No sundown in sight for Gordon Lightfoot, headed to Cleveland for Playhouse Square gig
by John Soeder / Plain Dealer Pop Music Critic
Wednesday September 17, 2008, 8:00 AM

Denise Grant
CAREFREE HIGHWAYMAN: What keeps Gordon Lightfoot on the road? "It's the love of the work and the communication with the audience and the ongoing quest for the perfect intonation," he says.


Six years after an abdominal aneurysm nearly ended his life, Gordon Lightfoot is back on the good foot. The legendary Canadian singer-songwriter, 69, took our call last week at home in Toronto, as he prepared to hit the road for a six-week tour.


Q: What allure does performing still hold for you?

A: There are quite a few people I could name right now who are a bit older than me who are still doing it. It's the passion, I guess. It's the love of the work and the communication with the audience and the ongoing quest for the perfect intonation.



Q: "The Wreck of the Edmund Fitzgerald" is heard in a new Imax movie, "Mysteries of the Great Lakes." Why did you let the filmmakers use the song?

A: I did it at the request of two of the members of the ladies committee [representing families of crew members who died in the 1975 shipwreck].

We've always conferred whenever one of these things would come up.

I said, "I'll do it, but give $15,000 to the Northwestern Michigan [College] scholarship." [Lightfoot established a scholarship at NMC's Great Lakes Maritime Academy in 1976, the same year "The Wreck of the Edmund Fitzgerald" became a Top 5 hit.]


Q: Why does that song continue to strike a chord?

A: I would think it's the music -- the music and the idea of . . . wind and water that they see sometimes up in the Great Lakes. The music almost suggests a picture [of] that. It's probably that imagery which drives that song along.


Q: Your last album, "Harmony," came out in 2004. Are you writing new material?

A: I don't get seriously involved in that. I've completed all of my recording obligations. I was under contract to recording companies for 33 years.

My last [album] for Warner Bros. was in 1998. . . . I decided a couple years later I might try for one more ["Harmony"], as an afterthought. I got it down to the point where I had some rough vocal-and-guitar tracks . . . and all of a sudden, I was down with an aneurysm and I was out for two years.

The whole thing had to be put on hold. We never actually got to do any full-band studio performances on those tunes, which is too bad.

But it was nice to have something to work on for 14 months, which is the time it took, because it was happening while I was in recovery. It was taking my mind off my condition and probably helping me get better faster.

The main reason why I'm glad I came back is because I can sing again and I can play again and I can get out in front of a crowd again. For about a year or so there, I didn't think that was gonna happen. I figured I was done.

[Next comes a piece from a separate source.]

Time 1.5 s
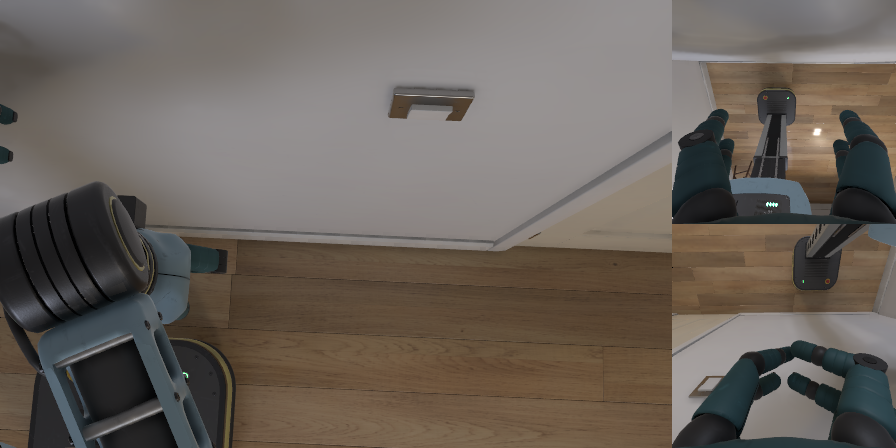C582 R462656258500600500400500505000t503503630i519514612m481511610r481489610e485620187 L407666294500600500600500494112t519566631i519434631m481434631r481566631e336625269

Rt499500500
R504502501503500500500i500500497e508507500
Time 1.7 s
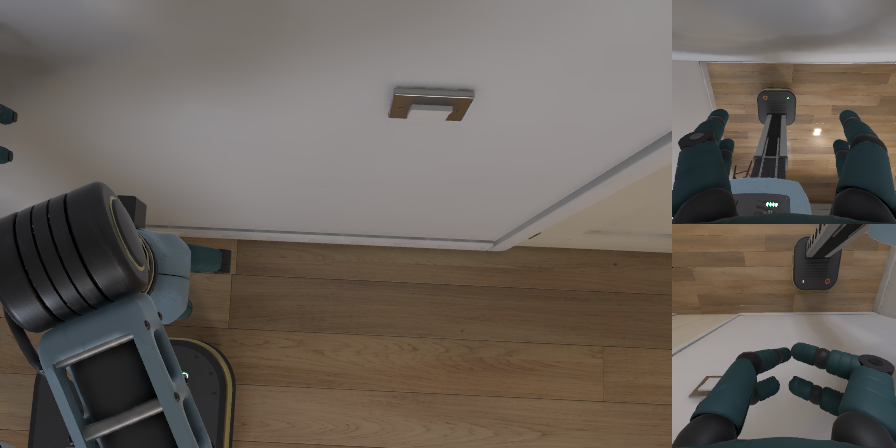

Q: On any given night, when you sing "If You Could Read My Mind," what goes through your mind?

A: I always think about my first wife, Brita, the Swedish lady that I was married to. We have two children, my two eldest children.

I always think of her when I do that song, because it was written right around the time that our marriage came apart. So she's there. She's with me.

The part about the movie set . . . I don't know where that came from. I guess I was just lucky on that pass.

"A movie queen to play the scene of bringing all the good things out in me. . . ." Yeah. Gee.


Q: That was a good day.

A: Yeah, that was a good day.


Q: If I went back and listened to every album you've made, how good a picture would I have of your life?

A: Well, I hope you never have to do that. But I'll tell you: Yes . . . it would be a very good life story, a story of my life -- that roller-coaster ride through life.